Selon une enquête de Reuters publiée le 1er mai, Nobitex, la plus grande plateforme d'échange crypto d'Iran, a été fondée par deux frères issus de l'une des familles les plus influentes politiquement du pays. Ali et Mohammad Kharrazi ont enregistré la plateforme en 2018 sous un nom de famille différent, Aghamir Mohammad Ali, ce qui a maintenu le lien familial hors des registres publics pendant des années.
La plateforme a depuis effectué des volumes significatifs de transactions pour des institutions iraniennes sanctionnées, dont la Banque centrale d'Iran et le Corps des gardiens de la révolution islamique. Reuters a publié ses conclusions trois jours après que le Trésor américain a sanctionné ce qu'il a appelé l'infrastructure bancaire parallèle de l'Iran le 28 avril. Nobitex n'a pas été désignée.

Reuters a retracé le lien familial à travers des documents d'entreprise, des relevés bancaires et des données d'enregistrement de domaine. L'adresse e-mail utilisée pour enregistrer le domaine Nobitex en 2017 contenait le nom Kharrazi et était liée à une association caritative religieuse dirigée par le père des frères.

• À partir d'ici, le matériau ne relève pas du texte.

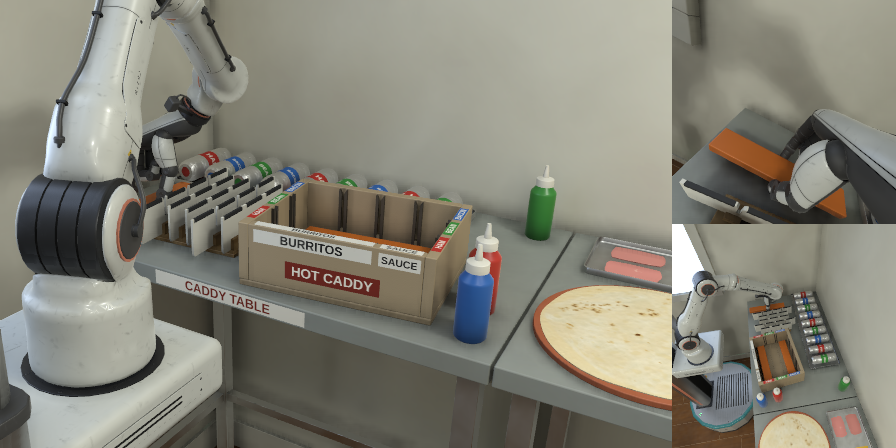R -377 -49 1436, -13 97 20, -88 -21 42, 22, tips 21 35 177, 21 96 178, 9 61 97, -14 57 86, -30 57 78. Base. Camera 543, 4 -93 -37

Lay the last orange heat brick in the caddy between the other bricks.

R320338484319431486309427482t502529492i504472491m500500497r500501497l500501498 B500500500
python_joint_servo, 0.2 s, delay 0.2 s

Le grand-père des frères a siégé à l'Assemblée des experts, l'organe qui désigne le guide suprême d'Iran, et a personnellement enseigné à Mojtaba Khamenei. Mojtaba a succédé à son père, Ali Khamenei, qui a été tué dans une frappe aérienne le 28 février au début de la guerre américano-israélienne en Iran.
Le père des frères, l'ayatollah Bagher Kharrazi, a fondé une organisation politique iranienne appelée Hezbollah, distincte de la milice libanaise du même nom, et a contribué à doter le CGRI en personnel après la révolution de 1979. La famille Kharrazi est liée par mariage aux trois guides suprêmes iraniens.
Le PDG de Nobitex, Amir Hosein Rad, cofondateur de la plateforme, ne fait pas partie de la famille.
Les sociétés d'analyse blockchain qui ont examiné l'activité de Nobitex sont parvenues à des conclusions différentes. Elliptic a identifié environ 366 millions de dollars de transactions suspectes. Chainalysis a estimé le chiffre à environ 68 millions de dollars. Crystal Intelligence a évalué les transferts directs depuis des portefeuilles sanctionnés à environ 22 millions de dollars. Ces trois estimations sous-estiment probablement les flux réels.
Elliptic a également constaté que des portefeuilles liés à la Banque centrale d'Iran ont envoyé environ 347 millions de dollars à Nobitex au cours du premier semestre 2025. Un des premiers soutiens, Mohammad Bagher Nahvi, est vice-président de Safiran Airport Services, que le Trésor a sanctionné en septembre 2022 pour son rôle dans la coordination de vols liés aux livraisons de drones iraniens à la Russie.
Cryptopolitan avait rapporté en octobre 2024 que des chercheurs OSINT avaient déjà identifié des actionnaires de Nobitex ayant des liens avec le guide suprême et avec le fondateur du CGRI, Mohsen Rezaee Mirqaed ; Reuters a désormais associé des noms spécifiques à ce travail antérieur.
Lors de la coupure internet de février 2026 imposée au début du conflit, Nobitex est resté opérationnel. Crystal Intelligence a indiqué à Reuters que plus de 100 millions de dollars ont transité par la plateforme pendant le conflit, soit environ un cinquième du volume habituel, avec environ 54 millions de dollars retirés depuis le début des hostilités.
NetBlocks a estimé que seulement 1 à 2 % des Iraniens ont conservé un accès à Internet grâce à une liste blanche contrôlée par le gouvernement. Nobitex en faisait partie.
Ni la plateforme ni aucun membre de la famille Kharrazi n'apparaît sur les listes de sanctions américaines, britanniques ou européennes. La sénatrice Elizabeth Warren, chef de file des démocrates au Comité bancaire du Sénat, a qualifié l'enquête de « signal d'alarme clignotant », avertissant que les actifs numériques sont de plus en plus utilisés par des États adversaires pour déplacer des fonds en dehors de la finance traditionnelle.
Nobitex a nié toute affiliation gouvernementale dans un communiqué adressé à Reuters. La plateforme a déclaré qu'elle « n'a jamais été un bras du gouvernement » et a décrit les transactions illicites comme une faible part de l'activité globale, survenues à l'insu de la direction. Elle a indiqué à Reuters desservir environ 11 millions d'utilisateurs, soit environ 70 % des transactions crypto en Iran.
Reuters avait précédemment rapporté que Binance avait facilité environ 7,8 milliards de dollars de transactions pour les utilisateurs de Nobitex malgré les sanctions américaines. Le paquet de sanctions du 28 avril excluait Nobitex.